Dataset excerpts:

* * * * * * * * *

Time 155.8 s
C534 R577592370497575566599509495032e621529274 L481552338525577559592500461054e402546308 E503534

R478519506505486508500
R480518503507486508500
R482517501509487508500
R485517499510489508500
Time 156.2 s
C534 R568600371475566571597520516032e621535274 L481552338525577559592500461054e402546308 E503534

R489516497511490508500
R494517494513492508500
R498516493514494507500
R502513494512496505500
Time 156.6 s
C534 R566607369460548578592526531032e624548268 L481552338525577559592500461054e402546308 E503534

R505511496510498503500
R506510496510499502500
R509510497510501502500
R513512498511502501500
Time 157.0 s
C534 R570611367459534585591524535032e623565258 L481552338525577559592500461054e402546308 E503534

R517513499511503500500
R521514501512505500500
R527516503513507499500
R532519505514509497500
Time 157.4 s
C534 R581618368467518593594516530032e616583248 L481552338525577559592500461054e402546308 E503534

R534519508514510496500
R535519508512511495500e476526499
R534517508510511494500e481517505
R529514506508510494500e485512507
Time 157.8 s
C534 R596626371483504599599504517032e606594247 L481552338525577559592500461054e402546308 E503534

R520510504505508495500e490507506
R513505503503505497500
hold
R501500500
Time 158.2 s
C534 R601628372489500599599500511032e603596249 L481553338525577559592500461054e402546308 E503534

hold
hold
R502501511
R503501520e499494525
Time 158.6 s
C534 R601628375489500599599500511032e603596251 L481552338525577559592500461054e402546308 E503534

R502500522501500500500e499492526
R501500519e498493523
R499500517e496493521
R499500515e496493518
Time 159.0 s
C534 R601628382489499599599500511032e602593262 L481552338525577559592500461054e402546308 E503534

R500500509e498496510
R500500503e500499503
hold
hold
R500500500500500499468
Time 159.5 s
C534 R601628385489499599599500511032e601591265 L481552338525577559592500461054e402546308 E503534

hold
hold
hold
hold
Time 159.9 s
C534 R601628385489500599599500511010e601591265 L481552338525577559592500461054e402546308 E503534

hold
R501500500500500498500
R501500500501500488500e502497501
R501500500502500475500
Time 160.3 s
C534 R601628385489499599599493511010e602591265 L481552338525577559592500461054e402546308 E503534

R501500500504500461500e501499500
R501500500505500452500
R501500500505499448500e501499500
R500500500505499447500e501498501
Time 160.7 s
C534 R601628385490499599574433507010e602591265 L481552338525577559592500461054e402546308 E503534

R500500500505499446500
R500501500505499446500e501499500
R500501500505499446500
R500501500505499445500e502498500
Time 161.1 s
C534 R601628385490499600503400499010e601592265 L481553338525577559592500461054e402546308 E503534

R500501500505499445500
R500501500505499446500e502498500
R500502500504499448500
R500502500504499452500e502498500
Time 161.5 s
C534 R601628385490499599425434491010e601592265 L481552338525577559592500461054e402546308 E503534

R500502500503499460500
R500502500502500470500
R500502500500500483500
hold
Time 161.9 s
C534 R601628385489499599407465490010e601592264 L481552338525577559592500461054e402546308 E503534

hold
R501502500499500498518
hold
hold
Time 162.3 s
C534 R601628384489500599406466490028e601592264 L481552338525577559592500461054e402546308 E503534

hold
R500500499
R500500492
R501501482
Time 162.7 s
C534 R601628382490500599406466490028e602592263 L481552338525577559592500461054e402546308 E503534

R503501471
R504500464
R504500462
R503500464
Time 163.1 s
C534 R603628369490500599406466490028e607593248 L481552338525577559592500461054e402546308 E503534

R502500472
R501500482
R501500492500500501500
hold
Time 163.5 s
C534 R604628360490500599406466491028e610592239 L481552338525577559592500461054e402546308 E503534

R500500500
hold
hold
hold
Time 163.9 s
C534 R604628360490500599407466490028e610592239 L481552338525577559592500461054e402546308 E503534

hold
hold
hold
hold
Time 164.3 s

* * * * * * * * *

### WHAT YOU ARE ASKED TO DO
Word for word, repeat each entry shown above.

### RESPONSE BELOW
Time 155.8 s
C534 R577592370497575566599509495032e621529274 L481552338525577559592500461054e402546308 E503534

R478519506505486508500
R480518503507486508500
R482517501509487508500
R485517499510489508500
Time 156.2 s
C534 R568600371475566571597520516032e621535274 L481552338525577559592500461054e402546308 E503534

R489516497511490508500
R494517494513492508500
R498516493514494507500
R502513494512496505500
Time 156.6 s
C534 R566607369460548578592526531032e624548268 L481552338525577559592500461054e402546308 E503534

R505511496510498503500
R506510496510499502500
R509510497510501502500
R513512498511502501500
Time 157.0 s
C534 R570611367459534585591524535032e623565258 L481552338525577559592500461054e402546308 E503534

R517513499511503500500
R521514501512505500500
R527516503513507499500
R532519505514509497500
Time 157.4 s
C534 R581618368467518593594516530032e616583248 L481552338525577559592500461054e402546308 E503534

R534519508514510496500
R535519508512511495500e476526499
R534517508510511494500e481517505
R529514506508510494500e485512507
Time 157.8 s
C534 R596626371483504599599504517032e606594247 L481552338525577559592500461054e402546308 E503534

R520510504505508495500e490507506
R513505503503505497500
hold
R501500500
Time 158.2 s
C534 R601628372489500599599500511032e603596249 L481553338525577559592500461054e402546308 E503534

hold
hold
R502501511
R503501520e499494525
Time 158.6 s
C534 R601628375489500599599500511032e603596251 L481552338525577559592500461054e402546308 E503534

R502500522501500500500e499492526
R501500519e498493523
R499500517e496493521
R499500515e496493518
Time 159.0 s
C534 R601628382489499599599500511032e602593262 L481552338525577559592500461054e402546308 E503534

R500500509e498496510
R500500503e500499503
hold
hold
R500500500500500499468
Time 159.5 s
C534 R601628385489499599599500511032e601591265 L481552338525577559592500461054e402546308 E503534

hold
hold
hold
hold
Time 159.9 s
C534 R601628385489500599599500511010e601591265 L481552338525577559592500461054e402546308 E503534

hold
R501500500500500498500
R501500500501500488500e502497501
R501500500502500475500
Time 160.3 s
C534 R601628385489499599599493511010e602591265 L481552338525577559592500461054e402546308 E503534

R501500500504500461500e501499500
R501500500505500452500
R501500500505499448500e501499500
R500500500505499447500e501498501
Time 160.7 s
C534 R601628385490499599574433507010e602591265 L481552338525577559592500461054e402546308 E503534

R500500500505499446500
R500501500505499446500e501499500
R500501500505499446500
R500501500505499445500e502498500
Time 161.1 s
C534 R601628385490499600503400499010e601592265 L481553338525577559592500461054e402546308 E503534

R500501500505499445500
R500501500505499446500e502498500
R500502500504499448500
R500502500504499452500e502498500
Time 161.5 s
C534 R601628385490499599425434491010e601592265 L481552338525577559592500461054e402546308 E503534

R500502500503499460500
R500502500502500470500
R500502500500500483500
hold
Time 161.9 s
C534 R601628385489499599407465490010e601592264 L481552338525577559592500461054e402546308 E503534

hold
R501502500499500498518
hold
hold
Time 162.3 s
C534 R601628384489500599406466490028e601592264 L481552338525577559592500461054e402546308 E503534

hold
R500500499
R500500492
R501501482
Time 162.7 s
C534 R601628382490500599406466490028e602592263 L481552338525577559592500461054e402546308 E503534

R503501471
R504500464
R504500462
R503500464
Time 163.1 s
C534 R603628369490500599406466490028e607593248 L481552338525577559592500461054e402546308 E503534

R502500472
R501500482
R501500492500500501500
hold
Time 163.5 s
C534 R604628360490500599406466491028e610592239 L481552338525577559592500461054e402546308 E503534

R500500500
hold
hold
hold
Time 163.9 s
C534 R604628360490500599407466490028e610592239 L481552338525577559592500461054e402546308 E503534

hold
hold
hold
hold
Time 164.3 s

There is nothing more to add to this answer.